航空器总申报单(英文)

更新时间:2023-07-03 00:35:20 阅读: 评论:0

ANNEX 9APP 1-124/11/05
APPENDIX 1.GENERAL DECLARATION
GENERAL DECLARATION
(Outward/Inward)
刘纪文
Operator  . . . . . . . . . . . . . . . . . . . . . . . . . . . . . . . . . . . . . . . . . . . . . . . . . . . . . . . . . . . . . . . . . . . . . . . . . . . . . . . . . . . . . . . . . . . . . . . . . . . . . . . .Marks of Nationality and Registration . . . . . . . . . . . . . . . . . . . . . . . Flight No. . . . . . . . . . . . . . Date  . . . . . . . . . . . . . . . . . . . . . . . . . . .Departure from. . . . . . . . . . . . . . . . . . . . . . . . . . . . . . . . . . . . . . . . . . Arrival at  . . . . . . . . . . . . . . . . . . . . . . . . . . . . . . . . . . . . . . . . . . . . . . .(Place)(Place)
FLIGHT ROUTING
团队寄语(“Place” Column always to list origin, every en-route stop and destination)
PLACE NAMES OF CREW*
NUMBER OF PASSENGERS
悯生剑ON THIS STAGE**
Departure Place:
Embarking  . . . . . . . . . . . . . . . . . . . . . . . . . . . . . . . . .
Through on same flight  . . . . . . . . . . . . . . . . . . . . . . .
Arrival Place:
Dimbarking . . . . . . . . . . . . . . . . . . . . . . . . . . . . . . .

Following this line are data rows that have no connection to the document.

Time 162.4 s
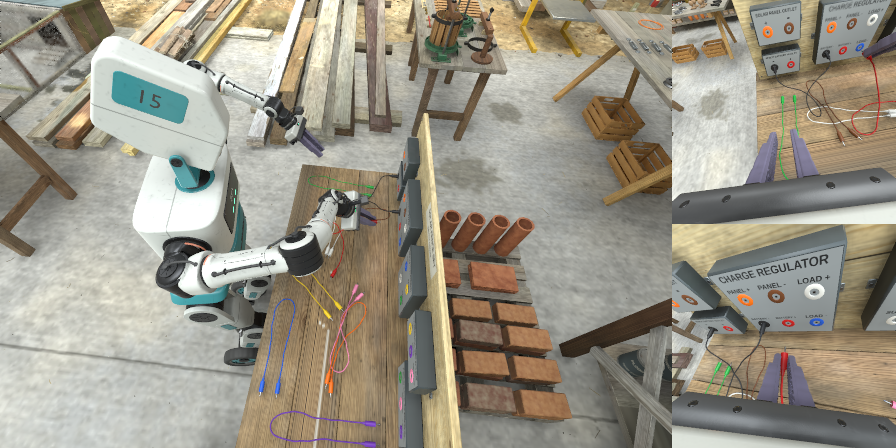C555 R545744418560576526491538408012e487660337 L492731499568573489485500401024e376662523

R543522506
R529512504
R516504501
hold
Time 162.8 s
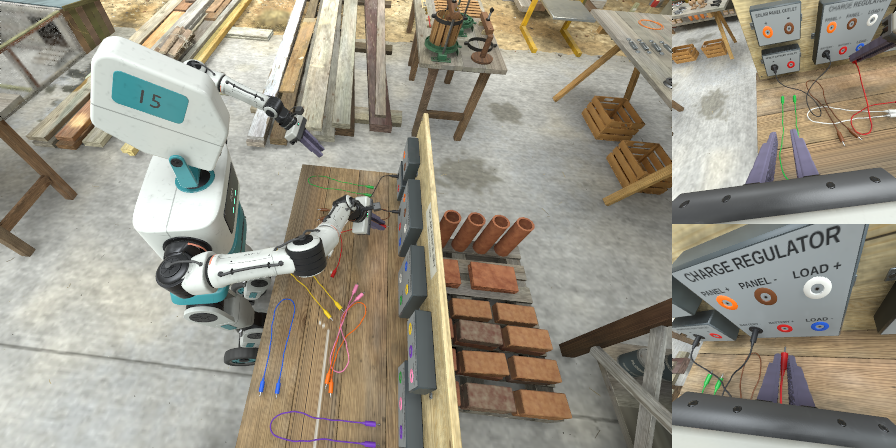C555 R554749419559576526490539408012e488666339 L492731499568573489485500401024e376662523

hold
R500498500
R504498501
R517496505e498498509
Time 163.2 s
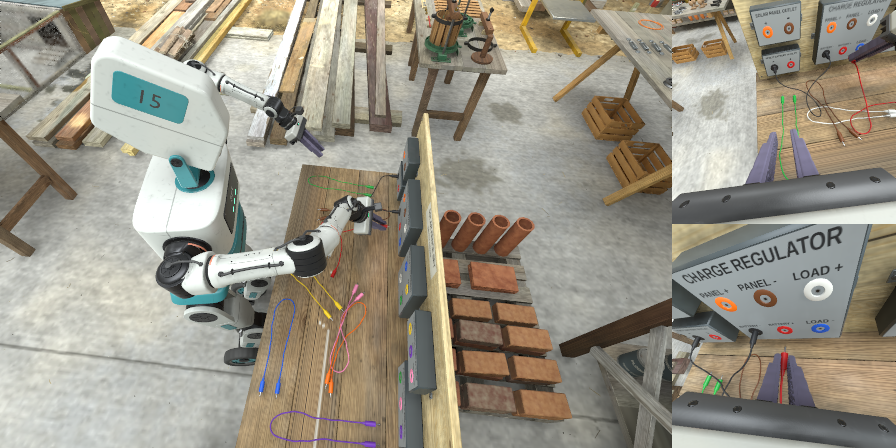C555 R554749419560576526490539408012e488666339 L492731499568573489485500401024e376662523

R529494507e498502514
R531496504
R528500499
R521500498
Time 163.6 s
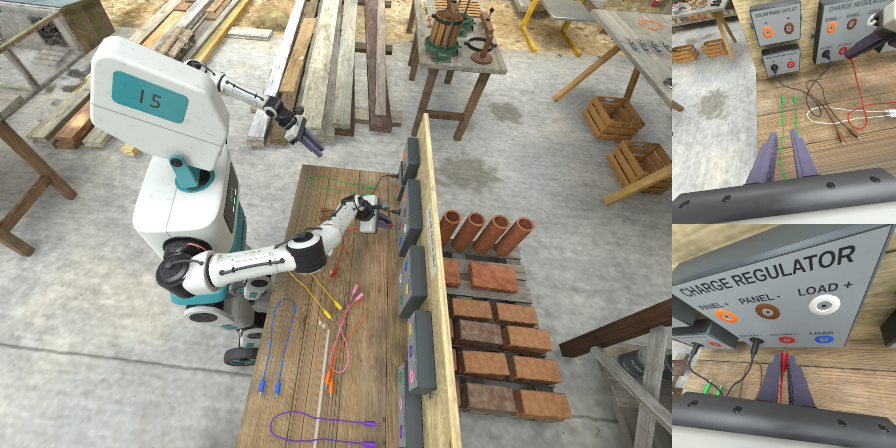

Through on same flight  . . . . . . . . . . . . . . . . . . . . . . .Declaration of Health Name and at number or function of persons on board with illness other than
airsickness or the effects of accidents, who may be suffering from a communicable
洒水壶简笔画
dia (a fever — temperature 38°C/100°F or greater — associated with one or more
of the following signs or symptoms, e.g. appearing obviously unwell; persistent
coughing; impaired breathing; persistent diarrhoea; persistent vomiting; skin rash;
bruising or bleeding without previous injury; or confusion of recent ont, increas the
likelihood that the person is suffering a communicable dia) as well as such cas of
illness dimbarked during a previous stop  . . . . . . . . . . . . . . . . . . . . . . . . . . . . . . . . . . . .
. . . . . . . . . . . . . . . . . . . . . . . . . . . . . . . . . . . . . . . . . . . . . . . . . . . . . . . . . . . . . . . . . . . . . . .
Details of each disincting or sanitary treatment (place, date, time, method)
during the flight. If no disincting has been carried out during the flight, give details
of most recent disincting  . . . . . . . . . . . . . . . . . . . . . . . . . . . . . . . . . . . . . . . . . . . . . . . . .廉洁谈话个人表态发言>网络明星
. . . . . . . . . . . . . . . . . . . . . . . . . . . . . . . . . . . . . . . . . . . . . . . . . . . . . . . . . . . . . . . . . . . . . . .
Signed, if required, with time and date ______________________________________
Crew member concerned For official u only
I declare that all statements and particulars contained in this General Declaration, and in any supple非谓语
mentary forms required to be prented with this General Declaration, are complete, exact and true to the best of my knowledge and that all through pasngers will continue/have continued on the flight.梦见被猫咬了是什么意思
SIGNATURE __________________________________________
Authorized Agent or Pilot-in-command
Size of document to be 210 mm × 297 mm (or 8 1/4 × 11 3/4 inches).
* To be completed when required by the State.
** Not to be completed when pasnger manifests are prented and to be completed only when required by the State.